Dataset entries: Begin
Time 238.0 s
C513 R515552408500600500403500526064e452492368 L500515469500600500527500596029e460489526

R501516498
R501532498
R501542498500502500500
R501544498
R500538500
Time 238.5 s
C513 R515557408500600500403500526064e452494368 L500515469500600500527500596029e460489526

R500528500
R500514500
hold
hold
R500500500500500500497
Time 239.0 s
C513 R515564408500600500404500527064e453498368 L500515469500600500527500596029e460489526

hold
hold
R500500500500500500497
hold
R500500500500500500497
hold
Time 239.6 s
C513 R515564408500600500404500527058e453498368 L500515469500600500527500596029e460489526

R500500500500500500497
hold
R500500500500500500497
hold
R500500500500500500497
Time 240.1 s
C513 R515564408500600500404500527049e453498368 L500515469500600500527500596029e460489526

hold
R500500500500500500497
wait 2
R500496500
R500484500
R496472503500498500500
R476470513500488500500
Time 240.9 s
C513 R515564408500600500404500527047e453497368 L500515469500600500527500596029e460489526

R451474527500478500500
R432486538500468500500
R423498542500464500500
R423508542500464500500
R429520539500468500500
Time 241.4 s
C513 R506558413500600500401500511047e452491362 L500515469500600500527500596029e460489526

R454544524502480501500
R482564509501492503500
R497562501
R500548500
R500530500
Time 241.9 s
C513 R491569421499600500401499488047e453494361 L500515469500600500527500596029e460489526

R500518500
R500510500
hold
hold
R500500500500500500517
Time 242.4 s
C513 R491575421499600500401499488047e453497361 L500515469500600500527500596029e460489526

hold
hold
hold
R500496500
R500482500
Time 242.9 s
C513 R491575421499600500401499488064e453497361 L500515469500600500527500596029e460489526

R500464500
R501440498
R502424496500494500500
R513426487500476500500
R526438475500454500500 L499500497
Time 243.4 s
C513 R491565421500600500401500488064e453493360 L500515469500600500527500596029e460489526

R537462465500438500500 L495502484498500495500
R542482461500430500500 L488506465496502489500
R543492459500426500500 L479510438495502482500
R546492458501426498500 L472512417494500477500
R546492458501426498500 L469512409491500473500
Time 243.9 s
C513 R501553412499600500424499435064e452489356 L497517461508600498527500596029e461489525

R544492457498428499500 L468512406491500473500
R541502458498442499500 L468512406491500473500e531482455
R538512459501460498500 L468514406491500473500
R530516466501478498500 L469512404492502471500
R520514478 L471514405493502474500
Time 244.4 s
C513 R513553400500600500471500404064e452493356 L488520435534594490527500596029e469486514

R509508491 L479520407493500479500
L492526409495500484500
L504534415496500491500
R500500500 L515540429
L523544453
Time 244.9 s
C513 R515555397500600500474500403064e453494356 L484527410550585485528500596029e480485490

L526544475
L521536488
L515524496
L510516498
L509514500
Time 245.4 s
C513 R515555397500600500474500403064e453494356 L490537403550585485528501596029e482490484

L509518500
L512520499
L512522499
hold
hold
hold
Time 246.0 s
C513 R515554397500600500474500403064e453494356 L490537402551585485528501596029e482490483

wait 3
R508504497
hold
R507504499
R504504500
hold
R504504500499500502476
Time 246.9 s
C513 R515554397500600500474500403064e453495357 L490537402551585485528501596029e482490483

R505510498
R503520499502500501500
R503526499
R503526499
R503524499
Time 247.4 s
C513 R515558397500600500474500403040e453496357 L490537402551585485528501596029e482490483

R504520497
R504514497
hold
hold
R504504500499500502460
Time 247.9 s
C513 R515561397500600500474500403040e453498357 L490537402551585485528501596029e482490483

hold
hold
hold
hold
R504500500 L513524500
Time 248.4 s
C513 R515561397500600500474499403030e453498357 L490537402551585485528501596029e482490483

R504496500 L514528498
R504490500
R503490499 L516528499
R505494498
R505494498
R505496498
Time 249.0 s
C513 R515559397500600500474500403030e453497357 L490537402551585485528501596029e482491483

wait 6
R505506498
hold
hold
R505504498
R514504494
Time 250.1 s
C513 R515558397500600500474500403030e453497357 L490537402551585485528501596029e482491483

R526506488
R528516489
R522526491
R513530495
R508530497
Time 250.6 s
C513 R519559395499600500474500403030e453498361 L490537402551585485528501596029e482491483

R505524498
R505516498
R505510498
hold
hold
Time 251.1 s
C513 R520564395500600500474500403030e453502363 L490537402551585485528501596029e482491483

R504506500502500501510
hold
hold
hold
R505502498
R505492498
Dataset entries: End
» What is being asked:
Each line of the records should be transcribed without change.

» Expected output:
Time 238.0 s
C513 R515552408500600500403500526064e452492368 L500515469500600500527500596029e460489526

R501516498
R501532498
R501542498500502500500
R501544498
R500538500
Time 238.5 s
C513 R515557408500600500403500526064e452494368 L500515469500600500527500596029e460489526

R500528500
R500514500
hold
hold
R500500500500500500497
Time 239.0 s
C513 R515564408500600500404500527064e453498368 L500515469500600500527500596029e460489526

hold
hold
R500500500500500500497
hold
R500500500500500500497
hold
Time 239.6 s
C513 R515564408500600500404500527058e453498368 L500515469500600500527500596029e460489526

R500500500500500500497
hold
R500500500500500500497
hold
R500500500500500500497
Time 240.1 s
C513 R515564408500600500404500527049e453498368 L500515469500600500527500596029e460489526

hold
R500500500500500500497
wait 2
R500496500
R500484500
R496472503500498500500
R476470513500488500500
Time 240.9 s
C513 R515564408500600500404500527047e453497368 L500515469500600500527500596029e460489526

R451474527500478500500
R432486538500468500500
R423498542500464500500
R423508542500464500500
R429520539500468500500
Time 241.4 s
C513 R506558413500600500401500511047e452491362 L500515469500600500527500596029e460489526

R454544524502480501500
R482564509501492503500
R497562501
R500548500
R500530500
Time 241.9 s
C513 R491569421499600500401499488047e453494361 L500515469500600500527500596029e460489526

R500518500
R500510500
hold
hold
R500500500500500500517
Time 242.4 s
C513 R491575421499600500401499488047e453497361 L500515469500600500527500596029e460489526

hold
hold
hold
R500496500
R500482500
Time 242.9 s
C513 R491575421499600500401499488064e453497361 L500515469500600500527500596029e460489526

R500464500
R501440498
R502424496500494500500
R513426487500476500500
R526438475500454500500 L499500497
Time 243.4 s
C513 R491565421500600500401500488064e453493360 L500515469500600500527500596029e460489526

R537462465500438500500 L495502484498500495500
R542482461500430500500 L488506465496502489500
R543492459500426500500 L479510438495502482500
R546492458501426498500 L472512417494500477500
R546492458501426498500 L469512409491500473500
Time 243.9 s
C513 R501553412499600500424499435064e452489356 L497517461508600498527500596029e461489525

R544492457498428499500 L468512406491500473500
R541502458498442499500 L468512406491500473500e531482455
R538512459501460498500 L468514406491500473500
R530516466501478498500 L469512404492502471500
R520514478 L471514405493502474500
Time 244.4 s
C513 R513553400500600500471500404064e452493356 L488520435534594490527500596029e469486514

R509508491 L479520407493500479500
L492526409495500484500
L504534415496500491500
R500500500 L515540429
L523544453
Time 244.9 s
C513 R515555397500600500474500403064e453494356 L484527410550585485528500596029e480485490

L526544475
L521536488
L515524496
L510516498
L509514500
Time 245.4 s
C513 R515555397500600500474500403064e453494356 L490537403550585485528501596029e482490484

L509518500
L512520499
L512522499
hold
hold
hold
Time 246.0 s
C513 R515554397500600500474500403064e453494356 L490537402551585485528501596029e482490483

wait 3
R508504497
hold
R507504499
R504504500
hold
R504504500499500502476
Time 246.9 s
C513 R515554397500600500474500403064e453495357 L490537402551585485528501596029e482490483

R505510498
R503520499502500501500
R503526499
R503526499
R503524499
Time 247.4 s
C513 R515558397500600500474500403040e453496357 L490537402551585485528501596029e482490483

R504520497
R504514497
hold
hold
R504504500499500502460
Time 247.9 s
C513 R515561397500600500474500403040e453498357 L490537402551585485528501596029e482490483

hold
hold
hold
hold
R504500500 L513524500
Time 248.4 s
C513 R515561397500600500474499403030e453498357 L490537402551585485528501596029e482490483

R504496500 L514528498
R504490500
R503490499 L516528499
R505494498
R505494498
R505496498
Time 249.0 s
C513 R515559397500600500474500403030e453497357 L490537402551585485528501596029e482491483

wait 6
R505506498
hold
hold
R505504498
R514504494
Time 250.1 s
C513 R515558397500600500474500403030e453497357 L490537402551585485528501596029e482491483

R526506488
R528516489
R522526491
R513530495
R508530497
Time 250.6 s
C513 R519559395499600500474500403030e453498361 L490537402551585485528501596029e482491483

R505524498
R505516498
R505510498
hold
hold
Time 251.1 s
C513 R520564395500600500474500403030e453502363 L490537402551585485528501596029e482491483

R504506500502500501510
hold
hold
hold
R505502498
R505492498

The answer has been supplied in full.